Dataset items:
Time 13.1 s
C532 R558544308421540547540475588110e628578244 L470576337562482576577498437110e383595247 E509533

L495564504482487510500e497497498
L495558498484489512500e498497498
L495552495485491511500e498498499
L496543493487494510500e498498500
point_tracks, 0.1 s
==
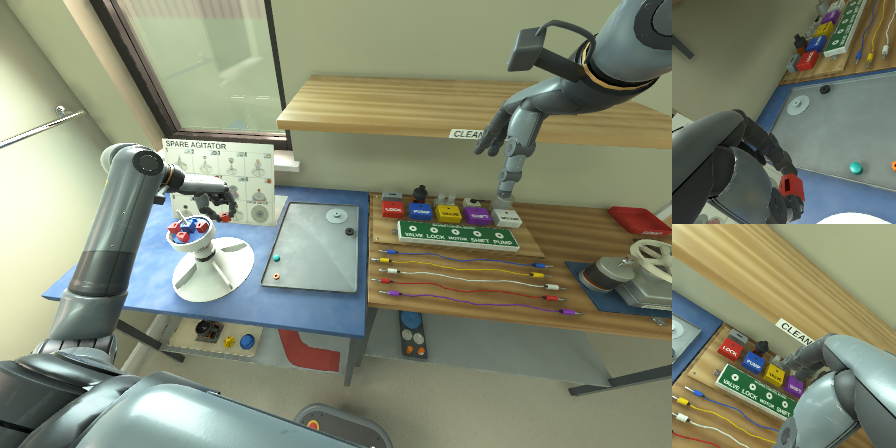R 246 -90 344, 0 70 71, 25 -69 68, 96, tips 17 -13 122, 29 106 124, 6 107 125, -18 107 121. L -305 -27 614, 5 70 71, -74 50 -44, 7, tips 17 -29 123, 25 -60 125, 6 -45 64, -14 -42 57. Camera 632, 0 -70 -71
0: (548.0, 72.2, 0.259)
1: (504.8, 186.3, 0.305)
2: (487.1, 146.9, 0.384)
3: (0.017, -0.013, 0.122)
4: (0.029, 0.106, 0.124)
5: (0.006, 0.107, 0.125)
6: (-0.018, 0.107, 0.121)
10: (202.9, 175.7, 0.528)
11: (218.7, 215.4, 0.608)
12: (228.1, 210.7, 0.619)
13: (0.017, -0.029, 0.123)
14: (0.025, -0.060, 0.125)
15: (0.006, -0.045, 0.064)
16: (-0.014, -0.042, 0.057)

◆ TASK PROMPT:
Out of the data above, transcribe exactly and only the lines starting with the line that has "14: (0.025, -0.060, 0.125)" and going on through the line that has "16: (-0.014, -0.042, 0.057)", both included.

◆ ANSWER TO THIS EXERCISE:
14: (0.025, -0.060, 0.125)
15: (0.006, -0.045, 0.064)
16: (-0.014, -0.042, 0.057)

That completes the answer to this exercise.